Geolocation follows the WebAuthn-style permission model: mounting a Dom::create_geolocation_probe(...) node is the permission request. Once a backend delivers a fix you read it with CallbackInfo::get_location_fix:

// Mounting the probe asks the OS for location.
container.with_child(Dom::create_geolocation_probe(GeolocationProbeConfig {
    high_accuracy: true,
    background: false,
    max_accuracy_m: 0.0,
    min_interval_ms: 0,
}));

// Read the latest fix from any callback:
if let OptionLocationFix::Some(fix) = info.get_location_fix() {
    let (lat, lon) = (fix.latitude_deg, fix.longitude_deg);
}

LocationFix carries latitude/longitude, accuracy, altitude (+ accuracy), heading, speed, and a timestamp. See the AzulMaps example for a live readout.

Pen / stylus

Pen input (Apple Pencil, S-Pen, Wacom) is state-based, like sensors: react to ordinary pointer events (MouseDown / MouseMove / MouseUp) and read the pen detail with CallbackInfo::get_pen_state (or get_pen_pressure / get_pen_tilt). PenState carries position, pressure, tilt, the contact + eraser flags, the barrel button, and the extended axes (tangential pressure, barrel roll). The platform backend populates it through the gesture manager; examples/azul-paint uses exactly this to draw pressure-modulated, barrel-roll-oriented strokes.

extern "C" fn on_pointer_move(mut data: RefAny, info: CallbackInfo) -> Update {
    if let Some(pen) = info.get_pen_state().into_option() {
        let width = 2.0 + pen.pressure * 10.0; // light touch -> thin line
        // ... draw with `width`, oriented by pen.barrel_roll, erase if is_eraser
    }
    Update::RefreshDom
}

(The PenDown/Move/Up event filters exist but are not the path apps use - pointer-event + get_pen_state is.)
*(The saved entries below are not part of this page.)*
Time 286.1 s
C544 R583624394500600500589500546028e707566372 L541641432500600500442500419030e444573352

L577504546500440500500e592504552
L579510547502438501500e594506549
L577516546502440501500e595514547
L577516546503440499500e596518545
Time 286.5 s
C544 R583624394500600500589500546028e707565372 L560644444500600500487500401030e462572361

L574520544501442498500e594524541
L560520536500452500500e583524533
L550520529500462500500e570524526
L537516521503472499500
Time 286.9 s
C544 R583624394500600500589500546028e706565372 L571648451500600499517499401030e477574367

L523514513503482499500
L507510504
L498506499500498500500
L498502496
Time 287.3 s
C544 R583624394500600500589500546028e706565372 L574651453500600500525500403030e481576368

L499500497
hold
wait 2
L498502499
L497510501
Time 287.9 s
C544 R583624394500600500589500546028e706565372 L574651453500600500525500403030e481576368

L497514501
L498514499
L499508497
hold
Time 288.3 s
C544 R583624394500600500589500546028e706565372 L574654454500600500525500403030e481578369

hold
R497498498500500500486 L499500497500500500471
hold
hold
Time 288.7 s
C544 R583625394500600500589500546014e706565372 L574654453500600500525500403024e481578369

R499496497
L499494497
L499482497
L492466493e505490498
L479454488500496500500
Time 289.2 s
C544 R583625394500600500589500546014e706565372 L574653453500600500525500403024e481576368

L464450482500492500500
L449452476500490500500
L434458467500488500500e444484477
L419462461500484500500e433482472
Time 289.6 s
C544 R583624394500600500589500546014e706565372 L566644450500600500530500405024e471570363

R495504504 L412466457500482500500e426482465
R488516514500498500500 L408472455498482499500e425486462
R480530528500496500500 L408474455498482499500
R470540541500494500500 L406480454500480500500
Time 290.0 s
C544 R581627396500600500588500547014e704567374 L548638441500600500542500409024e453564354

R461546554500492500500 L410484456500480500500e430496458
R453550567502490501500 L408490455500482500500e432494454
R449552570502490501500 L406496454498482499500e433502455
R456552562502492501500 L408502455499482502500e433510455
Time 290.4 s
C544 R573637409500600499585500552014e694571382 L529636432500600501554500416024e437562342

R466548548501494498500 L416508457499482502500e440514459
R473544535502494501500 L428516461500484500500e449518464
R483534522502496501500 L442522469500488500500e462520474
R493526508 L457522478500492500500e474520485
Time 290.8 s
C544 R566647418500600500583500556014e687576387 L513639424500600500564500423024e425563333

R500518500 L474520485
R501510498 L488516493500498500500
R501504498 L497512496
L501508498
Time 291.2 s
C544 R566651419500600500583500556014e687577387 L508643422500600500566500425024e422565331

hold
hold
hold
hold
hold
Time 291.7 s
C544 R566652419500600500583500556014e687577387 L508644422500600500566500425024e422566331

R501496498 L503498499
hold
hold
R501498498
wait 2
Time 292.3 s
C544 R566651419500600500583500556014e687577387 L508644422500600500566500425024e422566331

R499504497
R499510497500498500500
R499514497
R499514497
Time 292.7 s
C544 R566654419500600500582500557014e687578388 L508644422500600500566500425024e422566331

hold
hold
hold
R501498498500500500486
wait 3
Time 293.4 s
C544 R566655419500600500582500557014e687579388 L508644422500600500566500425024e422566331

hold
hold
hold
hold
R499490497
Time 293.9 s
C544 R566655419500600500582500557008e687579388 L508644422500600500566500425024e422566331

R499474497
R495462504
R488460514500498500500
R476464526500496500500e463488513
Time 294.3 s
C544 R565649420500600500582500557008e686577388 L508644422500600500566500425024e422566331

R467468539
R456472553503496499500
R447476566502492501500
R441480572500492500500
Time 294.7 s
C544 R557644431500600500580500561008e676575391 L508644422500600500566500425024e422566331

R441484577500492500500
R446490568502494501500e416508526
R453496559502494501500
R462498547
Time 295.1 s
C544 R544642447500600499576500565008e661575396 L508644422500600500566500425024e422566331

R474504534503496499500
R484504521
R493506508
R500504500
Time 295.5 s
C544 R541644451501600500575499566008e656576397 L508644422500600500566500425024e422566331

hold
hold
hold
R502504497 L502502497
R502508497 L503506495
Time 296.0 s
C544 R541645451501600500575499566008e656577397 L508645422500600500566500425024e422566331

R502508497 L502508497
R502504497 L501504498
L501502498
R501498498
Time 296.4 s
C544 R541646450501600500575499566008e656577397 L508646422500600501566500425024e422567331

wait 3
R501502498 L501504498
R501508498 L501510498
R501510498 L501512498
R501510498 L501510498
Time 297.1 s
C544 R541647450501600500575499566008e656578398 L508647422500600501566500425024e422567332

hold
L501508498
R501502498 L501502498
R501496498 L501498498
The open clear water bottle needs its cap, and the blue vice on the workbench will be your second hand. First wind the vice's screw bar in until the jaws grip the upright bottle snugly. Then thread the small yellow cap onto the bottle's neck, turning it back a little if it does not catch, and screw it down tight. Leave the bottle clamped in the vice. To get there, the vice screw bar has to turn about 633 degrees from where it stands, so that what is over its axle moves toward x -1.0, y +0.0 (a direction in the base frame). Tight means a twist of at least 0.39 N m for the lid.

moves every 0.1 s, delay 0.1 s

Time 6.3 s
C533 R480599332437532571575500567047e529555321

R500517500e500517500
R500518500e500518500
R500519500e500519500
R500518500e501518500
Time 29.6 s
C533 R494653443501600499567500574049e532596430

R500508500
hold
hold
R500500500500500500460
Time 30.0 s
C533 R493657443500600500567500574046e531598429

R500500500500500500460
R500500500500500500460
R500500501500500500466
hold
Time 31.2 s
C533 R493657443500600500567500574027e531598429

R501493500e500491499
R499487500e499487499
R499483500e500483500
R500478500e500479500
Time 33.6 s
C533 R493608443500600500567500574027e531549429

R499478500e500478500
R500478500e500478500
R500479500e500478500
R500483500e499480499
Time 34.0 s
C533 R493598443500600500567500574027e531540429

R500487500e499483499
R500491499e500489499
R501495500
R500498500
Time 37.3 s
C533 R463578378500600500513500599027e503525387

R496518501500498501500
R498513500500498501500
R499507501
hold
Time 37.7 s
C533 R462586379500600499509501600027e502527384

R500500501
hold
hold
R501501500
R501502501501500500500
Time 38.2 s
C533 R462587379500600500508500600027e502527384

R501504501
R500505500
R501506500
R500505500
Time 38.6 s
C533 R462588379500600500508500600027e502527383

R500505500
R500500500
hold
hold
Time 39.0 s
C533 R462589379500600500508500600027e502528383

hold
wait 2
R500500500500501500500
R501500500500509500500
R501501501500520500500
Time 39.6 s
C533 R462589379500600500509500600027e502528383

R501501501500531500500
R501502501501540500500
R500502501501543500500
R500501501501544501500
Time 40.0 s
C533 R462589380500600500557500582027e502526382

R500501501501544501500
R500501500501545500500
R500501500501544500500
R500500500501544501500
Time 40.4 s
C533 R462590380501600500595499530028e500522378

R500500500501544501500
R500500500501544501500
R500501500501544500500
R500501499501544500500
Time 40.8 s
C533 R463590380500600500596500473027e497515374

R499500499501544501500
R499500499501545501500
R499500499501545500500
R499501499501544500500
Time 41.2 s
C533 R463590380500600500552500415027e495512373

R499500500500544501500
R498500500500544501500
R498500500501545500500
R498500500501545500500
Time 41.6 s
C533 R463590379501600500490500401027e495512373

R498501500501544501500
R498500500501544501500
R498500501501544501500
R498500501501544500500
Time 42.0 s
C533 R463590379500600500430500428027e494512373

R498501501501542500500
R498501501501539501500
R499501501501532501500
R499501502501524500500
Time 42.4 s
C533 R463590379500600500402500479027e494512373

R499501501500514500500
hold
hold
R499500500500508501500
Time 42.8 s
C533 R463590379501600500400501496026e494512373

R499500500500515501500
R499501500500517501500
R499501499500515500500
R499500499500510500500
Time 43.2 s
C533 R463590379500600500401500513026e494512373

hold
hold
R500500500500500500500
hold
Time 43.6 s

Safe-area insets (notches)

On displays with a notch, rounded corners, or system bars (a MacBook notch, a phone, a tablet) part of the window is obscured. Read the insets - the margins to keep interactive content clear of - with CallbackInfo::get_safe_area_insets:

extern "C" fn on_event(data: RefAny, info: CallbackInfo) -> Update {
    let safe = info.get_safe_area_insets();          // css SafeAreaInsets
    if let Some(top) = safe.top.into_option() {
        // ... pad the top bar by `top` so it clears the notch
    }
    Update::DoNothing
}

SafeAreaInsets carries top / right / bottom / left, each an OptionPixelValue (None where there is no inset). It's the same azul_css::SafeAreaInsets the styling system holds, so the values are shared with layout. The platform shell populates them - macOS reads the notch via NSView.safeAreaInsets; iOS (UIView.safeAreaInsets) and Android (WindowInsets) are being wired. Zero on displays with no inset.

Configurability

  • Sensors: the manager keeps one reading per SensorKind; request rate / which sensors are platform-backend concerns (CoreMotion / Android SensorManager).
  • Gamepad: deadzone + rumble are platform-backend features; the cross- platform surface gives you raw stick/trigger values and the button bitset.
  • Geolocation: GeolocationProbeConfig configures accuracy, background delivery, max accuracy, and minimum interval at mount time.

Testing without hardware

Every path above is exercised synthetically (no device) by layout/tests/synthetic_events.rs: it injects readings/states/fixes through the same push_sensor_reading / push_gamepad_state / push_location_fix channels the real platform backends use, then asserts the manager folds them and the EventProvider yields SensorChanged / GamepadInput. See e2e-testing. The pen path is exercised via GestureAndDragManager::update_pen_state -> get_pen_state.